Summary: crypto.subtle.importKey fails for for RSA keys with p < q
Product: WebKit Reporter: Soma Lucz <webkit-bugzilla>
Component: WebKit Misc.Assignee: Nobody <webkit-unassigned>
Status: RESOLVED WONTFIX    
Severity: Major CC: bfulgham, jiewen_tan, webkit-bug-importer
Priority: P2 Keywords: InRadar
Version: Safari 12   
Hardware: All   
OS: All   

Description Soma Lucz 2019-03-23 16:22:20 PDT 
In Safari 12 crypto.subtle.importKey fails for RSA keys with p < q.
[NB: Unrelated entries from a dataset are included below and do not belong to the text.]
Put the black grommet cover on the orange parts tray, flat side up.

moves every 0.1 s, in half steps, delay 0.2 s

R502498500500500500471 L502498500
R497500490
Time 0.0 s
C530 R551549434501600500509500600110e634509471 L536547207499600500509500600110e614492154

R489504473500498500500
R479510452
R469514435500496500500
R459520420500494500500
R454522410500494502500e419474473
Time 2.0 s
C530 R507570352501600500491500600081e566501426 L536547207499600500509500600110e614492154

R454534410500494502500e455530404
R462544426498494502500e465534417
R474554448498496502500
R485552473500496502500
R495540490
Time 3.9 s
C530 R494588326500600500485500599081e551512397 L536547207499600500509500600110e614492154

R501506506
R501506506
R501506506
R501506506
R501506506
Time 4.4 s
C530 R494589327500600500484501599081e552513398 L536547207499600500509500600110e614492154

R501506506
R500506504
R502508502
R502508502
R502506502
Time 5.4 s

Although generating such keys is against conventions and the efficiency of the CRT application, it is not invalid. Microsoft Edge generates such keys in ~50% of the time.

This is a very inconvenient issue for web applications relying on RSA cryptography used in a cross-browser environment.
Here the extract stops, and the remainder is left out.